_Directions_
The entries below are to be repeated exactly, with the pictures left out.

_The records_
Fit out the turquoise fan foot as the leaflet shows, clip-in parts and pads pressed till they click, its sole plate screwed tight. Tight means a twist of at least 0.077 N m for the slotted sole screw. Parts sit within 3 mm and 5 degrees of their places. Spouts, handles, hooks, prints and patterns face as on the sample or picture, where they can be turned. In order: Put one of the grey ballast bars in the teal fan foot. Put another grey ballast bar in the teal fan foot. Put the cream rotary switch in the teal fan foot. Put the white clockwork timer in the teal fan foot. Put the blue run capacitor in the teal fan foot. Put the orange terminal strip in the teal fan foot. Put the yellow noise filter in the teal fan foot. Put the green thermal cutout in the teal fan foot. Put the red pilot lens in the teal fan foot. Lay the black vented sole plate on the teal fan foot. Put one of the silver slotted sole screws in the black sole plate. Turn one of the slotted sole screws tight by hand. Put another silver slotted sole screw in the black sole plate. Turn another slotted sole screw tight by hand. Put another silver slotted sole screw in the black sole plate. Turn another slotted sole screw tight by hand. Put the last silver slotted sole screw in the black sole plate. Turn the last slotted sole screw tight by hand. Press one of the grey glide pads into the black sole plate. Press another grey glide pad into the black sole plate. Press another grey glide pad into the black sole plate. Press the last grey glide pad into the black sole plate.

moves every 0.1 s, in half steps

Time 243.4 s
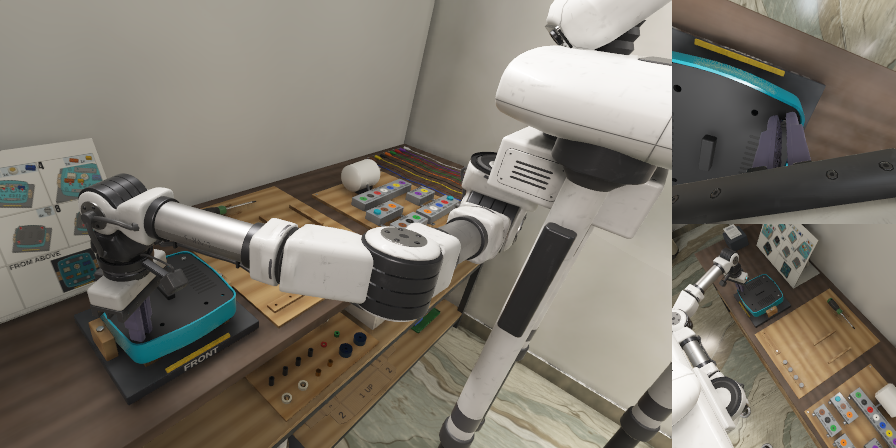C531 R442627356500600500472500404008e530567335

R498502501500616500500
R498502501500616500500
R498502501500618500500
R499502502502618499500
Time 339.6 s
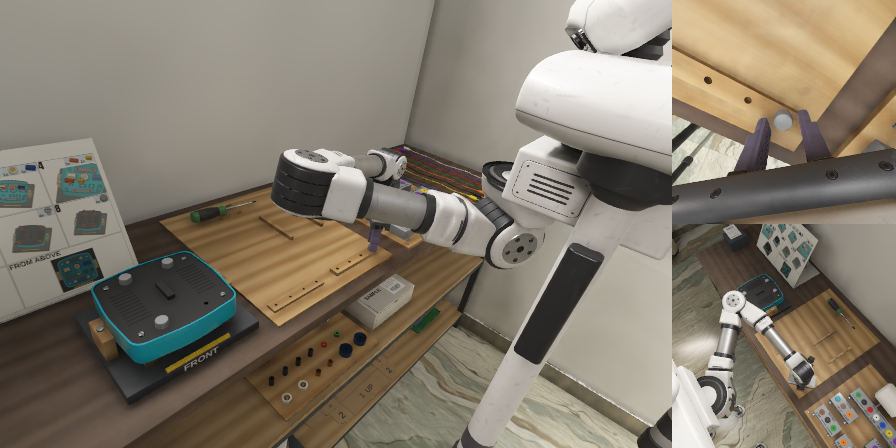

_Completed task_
Fit out the turquoise fan foot as the leaflet shows, clip-in parts and pads pressed till they click, its sole plate screwed tight. Tight means a twist of at least 0.077 N m for the slotted sole screw. Parts sit within 3 mm and 5 degrees of their places. Spouts, handles, hooks, prints and patterns face as on the sample or picture, where they can be turned. In order: Put one of the grey ballast bars in the teal fan foot. Put another grey ballast bar in the teal fan foot. Put the cream rotary switch in the teal fan foot. Put the white clockwork timer in the teal fan foot. Put the blue run capacitor in the teal fan foot. Put the orange terminal strip in the teal fan foot. Put the yellow noise filter in the teal fan foot. Put the green thermal cutout in the teal fan foot. Put the red pilot lens in the teal fan foot. Lay the black vented sole plate on the teal fan foot. Put one of the silver slotted sole screws in the black sole plate. Turn one of the slotted sole screws tight by hand. Put another silver slotted sole screw in the black sole plate. Turn another slotted sole screw tight by hand. Put another silver slotted sole screw in the black sole plate. Turn another slotted sole screw tight by hand. Put the last silver slotted sole screw in the black sole plate. Turn the last slotted sole screw tight by hand. Press one of the grey glide pads into the black sole plate. Press another grey glide pad into the black sole plate. Press another grey glide pad into the black sole plate. Press the last grey glide pad into the black sole plate.

moves every 0.1 s, in half steps

Time 243.4 s
C531 R442627356500600500472500404008e530567335

R498502501500616500500
R498502501500616500500
R498502501500618500500
R499502502502618499500
Time 339.6 s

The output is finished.